This is sort of the same as the debate between procedurals and materials in the texture department. To be realistic in order for an algorithm for true world generation to be created, you will still need the 2d/3d artists to create the foundations. The only way this is currently sucessful is the 'lego block' style. Which tends to look very repattive. Where as in the future, and even now to some extent, focused and hand created world design, is far more immersive. For instance, in an rpg like Morrowind, true hand crafted terrain would have allowed for alot more unique experiances to make the travelers path more entertaining. As running half way across the world can be quite boring. Ultima:IX really shined in this area. As the explorer was rewarded by hand placed items in the oddest of places.
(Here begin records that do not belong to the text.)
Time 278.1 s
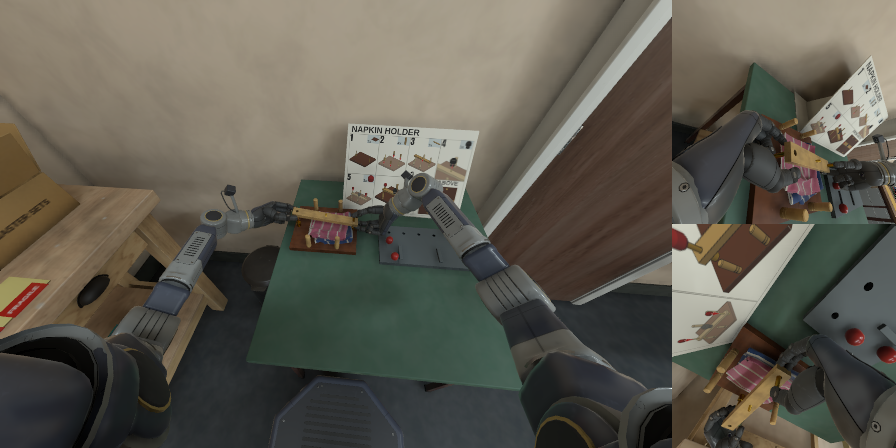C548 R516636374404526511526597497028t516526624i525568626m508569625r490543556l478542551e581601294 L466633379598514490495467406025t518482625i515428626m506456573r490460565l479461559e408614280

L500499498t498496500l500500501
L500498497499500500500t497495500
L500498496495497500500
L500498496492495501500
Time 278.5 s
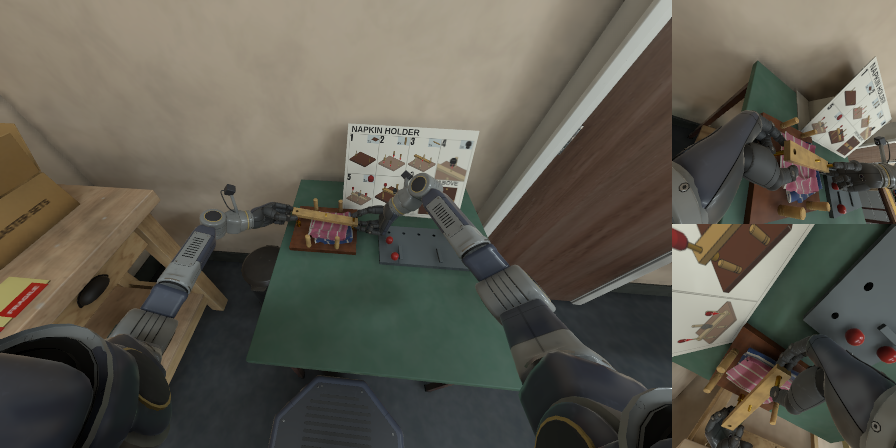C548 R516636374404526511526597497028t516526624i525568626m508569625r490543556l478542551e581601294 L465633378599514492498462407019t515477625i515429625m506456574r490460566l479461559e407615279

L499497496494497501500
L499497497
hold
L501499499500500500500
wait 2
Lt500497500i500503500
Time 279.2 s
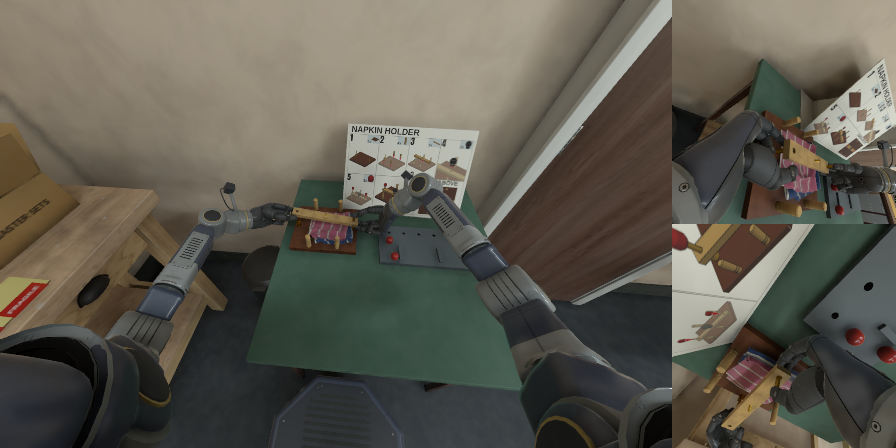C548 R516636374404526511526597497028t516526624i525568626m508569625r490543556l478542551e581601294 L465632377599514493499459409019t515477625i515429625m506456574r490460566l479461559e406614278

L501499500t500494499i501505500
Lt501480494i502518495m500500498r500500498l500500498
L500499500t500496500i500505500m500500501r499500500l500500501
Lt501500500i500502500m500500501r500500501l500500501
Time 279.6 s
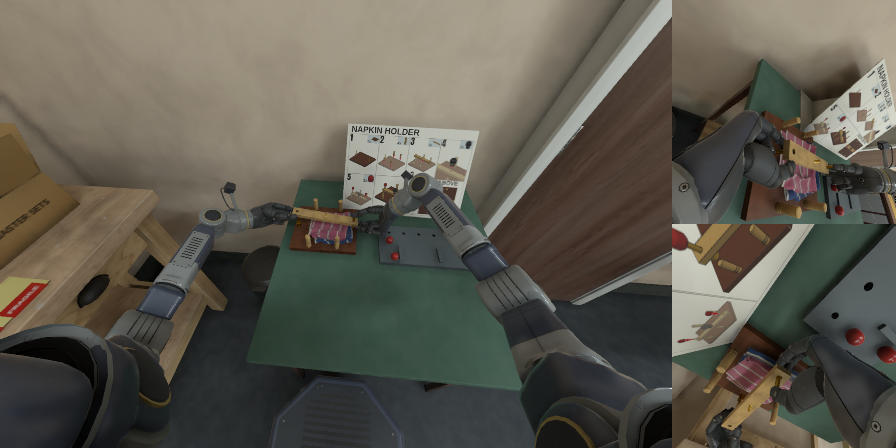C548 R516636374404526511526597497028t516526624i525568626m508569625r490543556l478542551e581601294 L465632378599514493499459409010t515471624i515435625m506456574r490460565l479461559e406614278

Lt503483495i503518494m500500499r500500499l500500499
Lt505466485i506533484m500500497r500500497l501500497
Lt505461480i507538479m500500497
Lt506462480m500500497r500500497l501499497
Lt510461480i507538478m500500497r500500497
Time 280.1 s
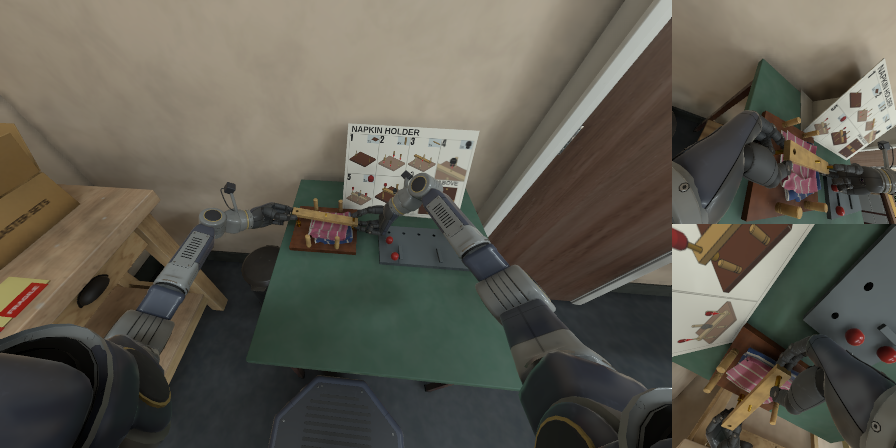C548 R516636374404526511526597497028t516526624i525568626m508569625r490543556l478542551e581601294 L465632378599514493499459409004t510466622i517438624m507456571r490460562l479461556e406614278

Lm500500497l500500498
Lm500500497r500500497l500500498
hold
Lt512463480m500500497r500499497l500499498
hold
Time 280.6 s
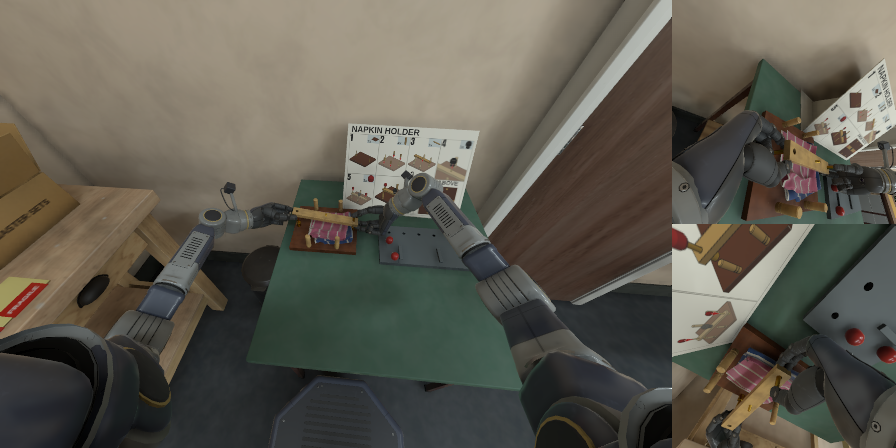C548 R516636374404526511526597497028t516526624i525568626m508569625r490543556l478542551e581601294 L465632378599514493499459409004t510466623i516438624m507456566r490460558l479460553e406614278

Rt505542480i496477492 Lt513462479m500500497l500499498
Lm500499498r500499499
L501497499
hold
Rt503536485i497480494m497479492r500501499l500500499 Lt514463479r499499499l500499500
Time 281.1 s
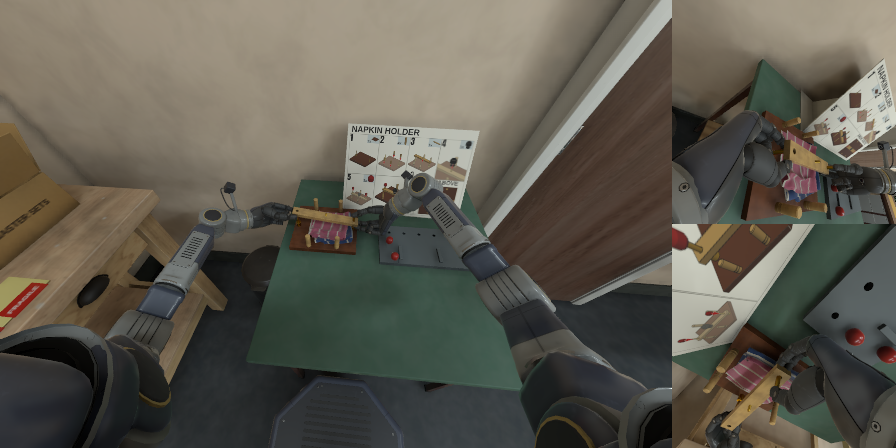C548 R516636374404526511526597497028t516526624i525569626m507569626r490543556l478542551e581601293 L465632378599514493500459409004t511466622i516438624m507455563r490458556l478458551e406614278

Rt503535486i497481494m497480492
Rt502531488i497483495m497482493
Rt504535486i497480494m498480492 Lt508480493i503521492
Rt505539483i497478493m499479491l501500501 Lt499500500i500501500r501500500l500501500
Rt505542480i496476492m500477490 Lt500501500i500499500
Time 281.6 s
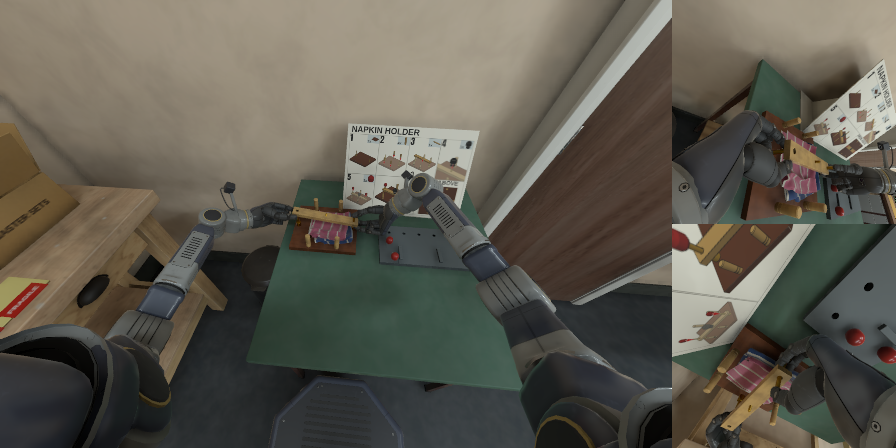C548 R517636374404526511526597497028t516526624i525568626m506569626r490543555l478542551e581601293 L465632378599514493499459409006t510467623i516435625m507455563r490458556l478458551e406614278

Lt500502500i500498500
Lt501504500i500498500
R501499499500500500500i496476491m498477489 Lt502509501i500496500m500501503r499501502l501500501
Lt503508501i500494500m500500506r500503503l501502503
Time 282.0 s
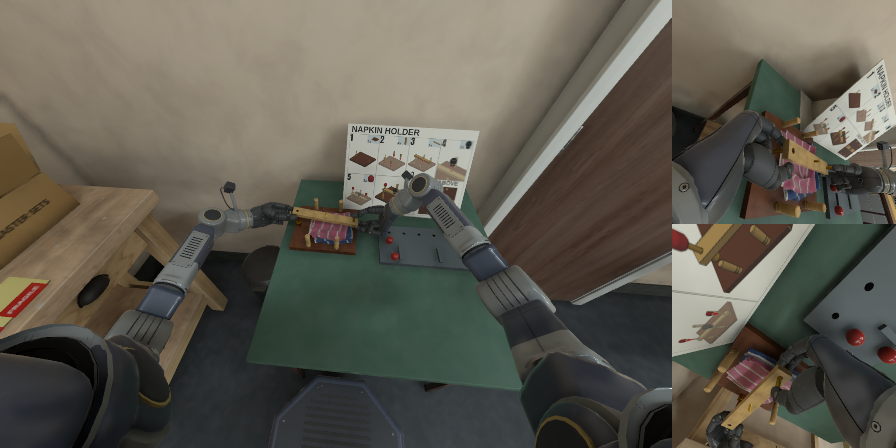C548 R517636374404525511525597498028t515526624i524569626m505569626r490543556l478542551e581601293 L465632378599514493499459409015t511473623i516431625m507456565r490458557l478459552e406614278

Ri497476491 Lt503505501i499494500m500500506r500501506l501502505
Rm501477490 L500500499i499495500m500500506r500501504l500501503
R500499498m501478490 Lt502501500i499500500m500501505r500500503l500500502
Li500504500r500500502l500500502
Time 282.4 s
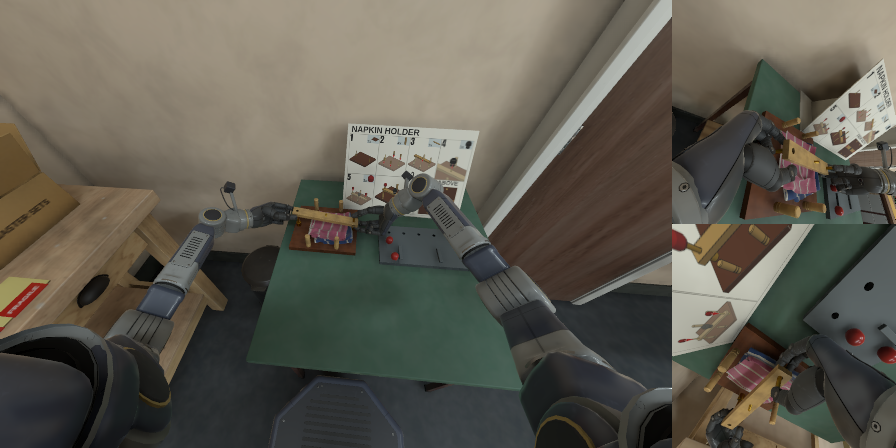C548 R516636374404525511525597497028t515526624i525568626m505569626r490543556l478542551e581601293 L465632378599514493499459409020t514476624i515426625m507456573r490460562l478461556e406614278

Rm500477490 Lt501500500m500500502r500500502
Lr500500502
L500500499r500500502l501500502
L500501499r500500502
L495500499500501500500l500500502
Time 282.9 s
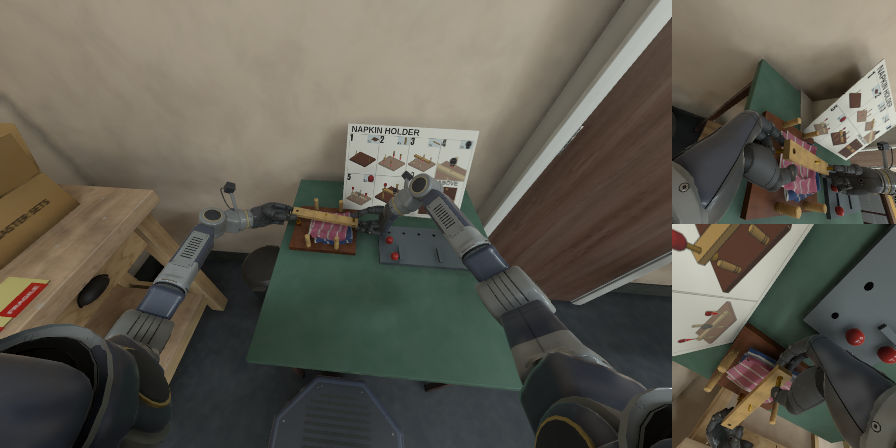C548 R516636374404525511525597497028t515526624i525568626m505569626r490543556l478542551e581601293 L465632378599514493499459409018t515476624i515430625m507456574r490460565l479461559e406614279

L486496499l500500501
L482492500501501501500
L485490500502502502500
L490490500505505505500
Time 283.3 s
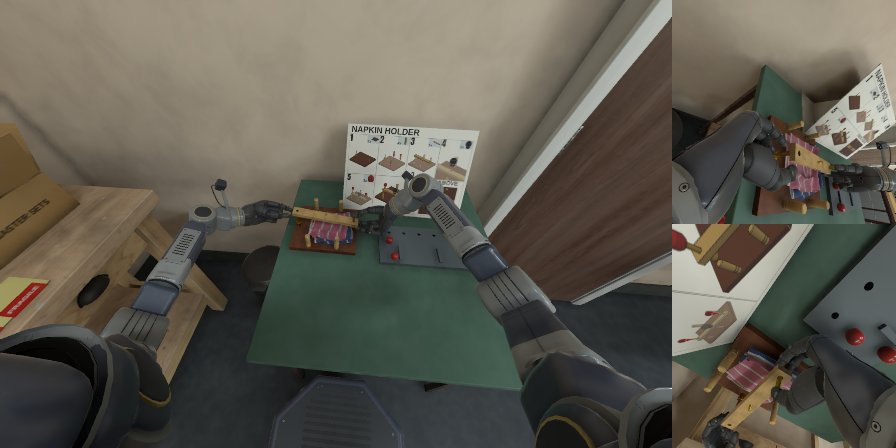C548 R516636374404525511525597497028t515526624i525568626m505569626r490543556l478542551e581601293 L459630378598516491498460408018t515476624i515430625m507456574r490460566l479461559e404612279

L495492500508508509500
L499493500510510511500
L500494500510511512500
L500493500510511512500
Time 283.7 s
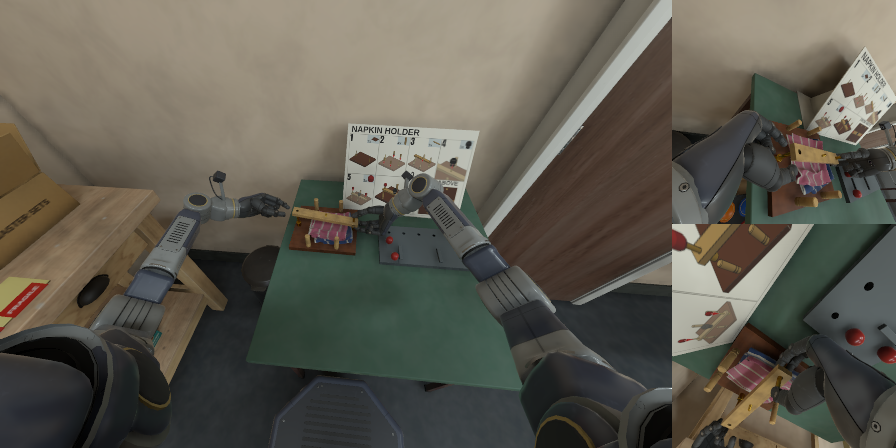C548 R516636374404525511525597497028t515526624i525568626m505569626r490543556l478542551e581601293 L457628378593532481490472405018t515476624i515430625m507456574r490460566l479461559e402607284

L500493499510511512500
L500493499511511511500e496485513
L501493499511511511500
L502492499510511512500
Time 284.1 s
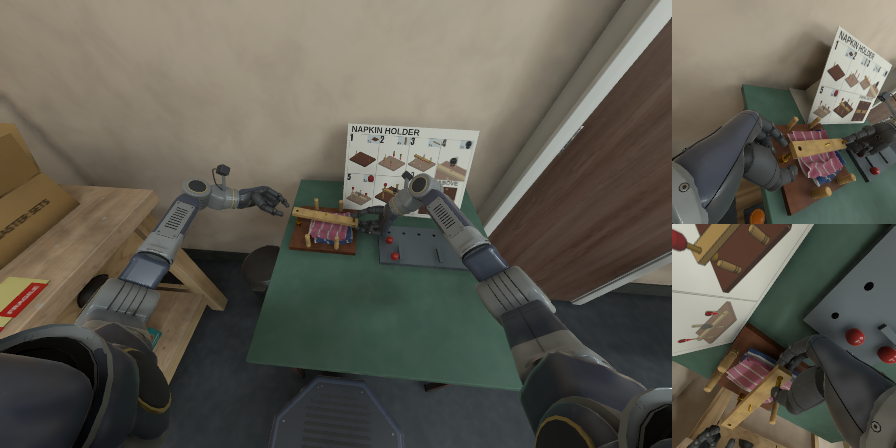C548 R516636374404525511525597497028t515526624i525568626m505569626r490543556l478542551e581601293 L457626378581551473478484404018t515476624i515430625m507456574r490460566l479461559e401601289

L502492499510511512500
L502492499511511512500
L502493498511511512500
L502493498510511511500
While I may be jaded as world design is my specific area(heh), I do not think in the near future that the lego method will replace hand design worlds. All though in certain styles of games the lego method works remarkably well(Diablo II). In the FPS area at least I do not see autogenerated maps replacing hand design. I do agree that data driven side can make use of the auto generated algorithms though.

JP

I'm not suggesting in the slightest that process-driven games will make world builders obsolete (I'm an artist and level designer myself), but I think they will play a different role than they might in the development of data-driven games - one of "teaching" the game's systems how to generate a better, more adaptive environment for play. The weakness of pre-made content is that it is necessarily less responsive to a player's interactions - but on some level every piece of content has to be pre-made. A good illustration of this in current game development is how artists create meshes for barrels, beams and other environment objects that will be designated "dynamic" and behave according to physics simulation. The artist in this case still makes something, but the appearance and behavior of the content (a mesh that would normally be static, a pretty thing you can look at and nothing more) is driven by an intelligent system - another human creation - and the result can be many things, only some of which the artist anticipated. That's what I'm getting at - process-driven games are about creating systems rather than cramming content into a box.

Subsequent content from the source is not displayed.